Sunstein (2001) existem duas explicações para a polarização de grupos, que envolvem

dois diferentes mecanismos. O primeiro é baseado em argumentos persuasivos, onde os

indivíduos respondem aos argumentos de outros, com alguma disposição inicial em

grupos, onde será mais inclinado a essa opinião. O segundo é relacionado com a

influência social, onde uma pessoa que tem uma opinião radical sobre um tema,

confrontado com pessoas que tem o mesmo pensamento, pode-se se tornar mais radical

sobre o assunto. Neste segundo mecanismo, para manter o autoconceito e a reputação

perante a um grupo, pode-se mover de sua posição declarada. A visão de que estamos

expostas a opiniões que confirmam o que pensamos é chamada de câmara de eco

(SUNSTEIN, 2001).

As câmaras de eco podem ser traduzidas nos espaços que conhecemos dos blogs,

que podem exercer um poder de polarizar qualquer tipo de questão. Podemos dizer que

os blogs seriam a exemplificação do conceito de Sunstein. Mas não somente os espaços

oferecidos por uma informação postada em um blog, o espaço para a interação, por vezes,

reúne pessoas com o mesmo pensamento (GILBERT, BERGSTROM, KARAHALIOS,

2009). O público nesses espaços não divergem em seu pensamento principal, podemos

também associar esses espaços de interação com os espaços que temos para o comentário

nas mídias sociais, visto que é possível, e popular, compartilhar links de notícias nesses

espaços para a circulação de uma informação.

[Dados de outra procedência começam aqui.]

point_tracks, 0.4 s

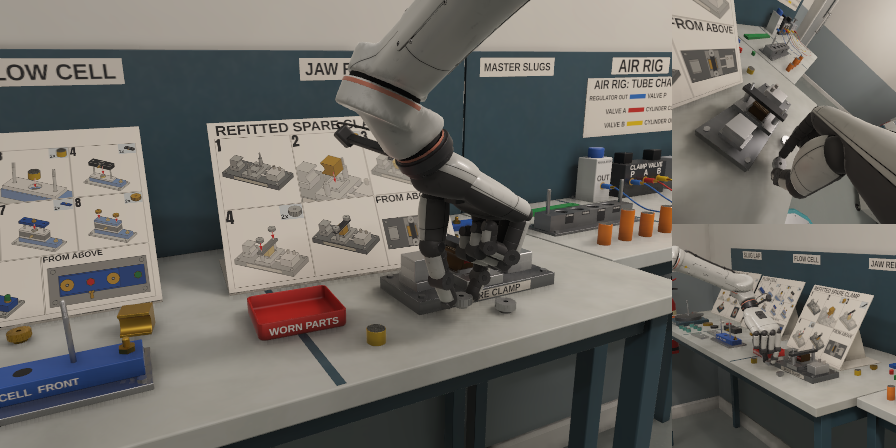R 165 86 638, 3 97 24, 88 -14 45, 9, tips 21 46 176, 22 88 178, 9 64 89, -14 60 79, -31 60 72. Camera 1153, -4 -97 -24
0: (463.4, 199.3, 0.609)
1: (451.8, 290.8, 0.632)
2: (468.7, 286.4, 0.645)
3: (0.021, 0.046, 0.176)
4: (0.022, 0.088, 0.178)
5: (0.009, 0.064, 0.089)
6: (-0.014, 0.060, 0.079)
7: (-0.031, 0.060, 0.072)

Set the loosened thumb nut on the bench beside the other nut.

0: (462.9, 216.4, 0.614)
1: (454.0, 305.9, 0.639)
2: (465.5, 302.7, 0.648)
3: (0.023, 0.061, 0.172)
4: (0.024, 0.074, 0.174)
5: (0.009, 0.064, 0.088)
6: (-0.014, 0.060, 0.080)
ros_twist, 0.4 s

Segundo o conceito de Sunstein (2018), os próprios seres humanos se mostram

com tendência a “homophily”, ou seja, com uma forte tendência a para se conectar a

pessoas que são iguais a elas mesmas., podendo assim serem “rebanhos” (SUNSTEIN,

2018, p. 2). É nesse ambiente de saber mais do que já se tem convicção, segundo o autor,

que muitas das supostas notícias são falsas. E os algoritmos corroboram para cada vez

mais pessoas ficarem sem exposição de uma opinião contrária. Sites como o Google e

mídias sociais, como o Facebook, são responsáveis pela curadoria de conteúdo que passa

pelas pessoas durante o dia e aprendem o que vamos querer saber ou gostar. Assim,

podemos perceber que as câmaras de eco podem ser formadas pelo interesse das pessoas

em buscar mais sobre um tema, mas esse interesse, captado por algoritmos, faz um

usuário receber determinadas informações que não deseja, mas que também está de

acordo com o que pensa, agora não baseado em sua busca, mas entregue pelos algoritmos.

Ao buscar saber mais e querer se relacionar com aquilo que pensa, estando dentro

de uma câmara de eco a possibilidade de acreditar em algo não verdadeiro é bastante

grande. Uma notícia com um só lado, aquele que agrada ao indivíduo, pode ser replicado

inúmeras vezes para que o discurso vigente seja aquele no qual este indivíduo tenha maior

afinidade, seja ele falso ou polarizado. Porém o conceito de câmara de eco não anula

outros, como o dos filtros-bolha, que veremos a seguir. Assim, o conceito das câmaras de

eco está ligado as noções de polarização a qual podemos estar expostos. E conviver em

grupos, neste caso polarizados, pode fazer com que as pessoas se importem com o que os

outros falam ou agem, confiando nas opiniões emitidas por terceiros. Por muitas vezes

pessoas com uma opinião não definida de determinado assunto, passam a acreditar no que

outras pessoas influentes acreditam.